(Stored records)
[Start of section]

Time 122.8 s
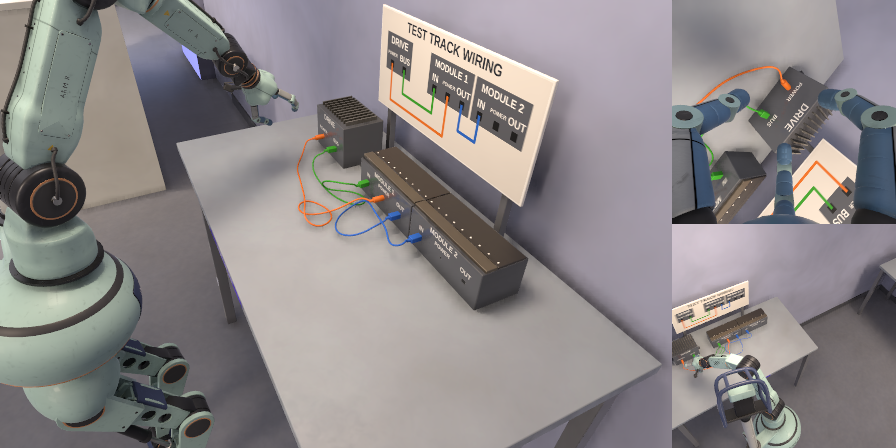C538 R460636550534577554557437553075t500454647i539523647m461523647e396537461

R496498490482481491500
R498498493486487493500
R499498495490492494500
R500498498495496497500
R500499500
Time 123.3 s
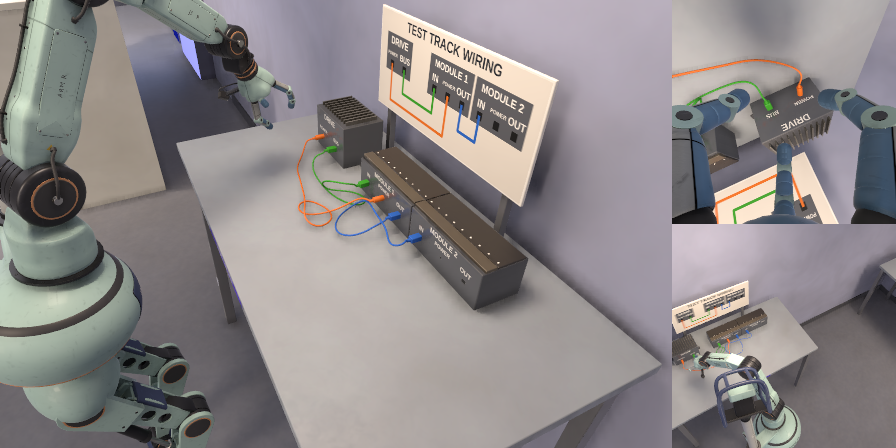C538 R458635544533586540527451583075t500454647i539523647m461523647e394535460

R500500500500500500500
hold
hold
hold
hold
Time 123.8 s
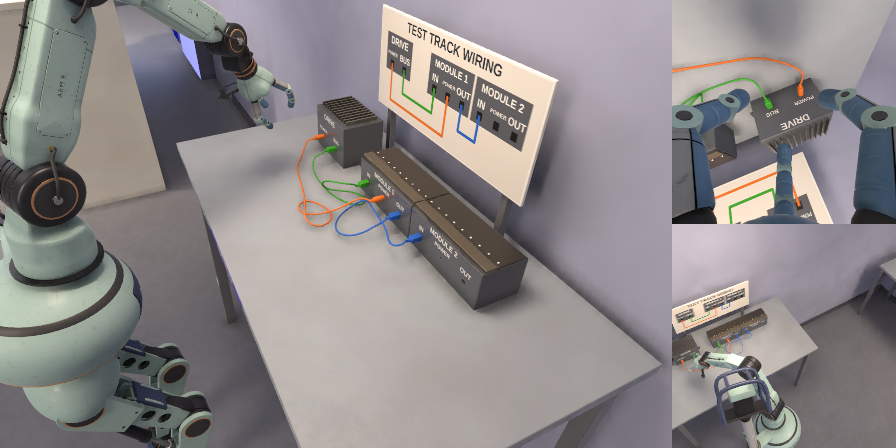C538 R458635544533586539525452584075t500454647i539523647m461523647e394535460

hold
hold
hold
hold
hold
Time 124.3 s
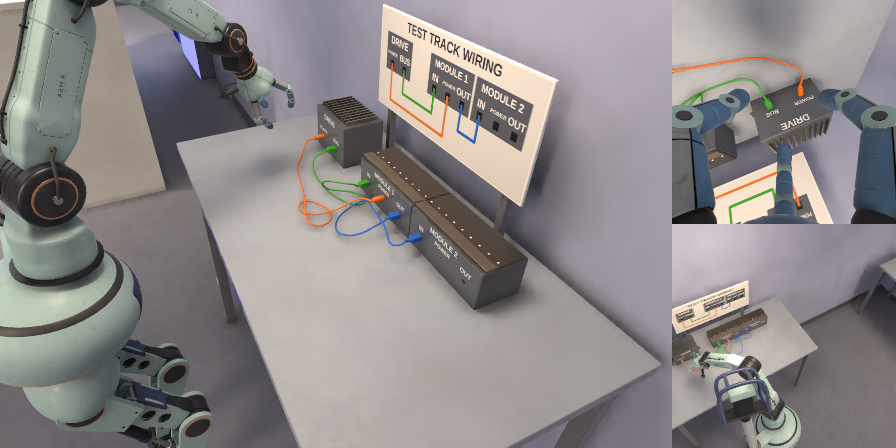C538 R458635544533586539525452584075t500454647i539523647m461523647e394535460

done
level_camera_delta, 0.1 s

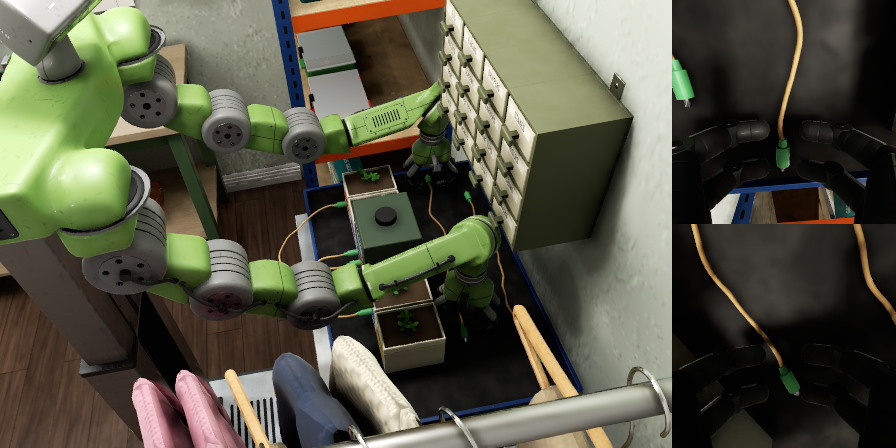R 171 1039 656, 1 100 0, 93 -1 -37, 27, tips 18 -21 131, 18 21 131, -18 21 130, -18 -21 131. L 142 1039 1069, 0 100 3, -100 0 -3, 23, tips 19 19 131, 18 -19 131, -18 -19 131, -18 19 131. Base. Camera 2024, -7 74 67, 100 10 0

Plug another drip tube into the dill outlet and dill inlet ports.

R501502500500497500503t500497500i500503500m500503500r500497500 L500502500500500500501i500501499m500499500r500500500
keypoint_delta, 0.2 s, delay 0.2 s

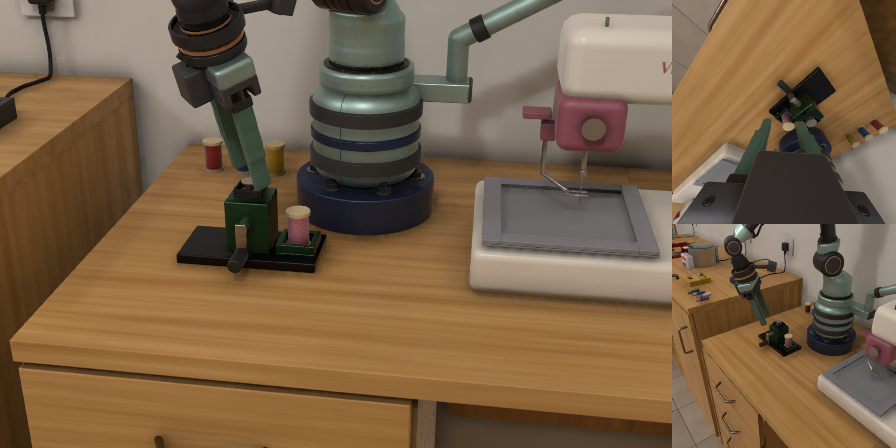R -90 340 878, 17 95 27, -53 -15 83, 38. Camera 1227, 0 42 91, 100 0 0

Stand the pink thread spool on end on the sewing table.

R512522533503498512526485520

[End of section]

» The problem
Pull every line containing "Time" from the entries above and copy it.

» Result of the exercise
Time 122.8 s
Time 123.3 s
Time 123.8 s
Time 124.3 s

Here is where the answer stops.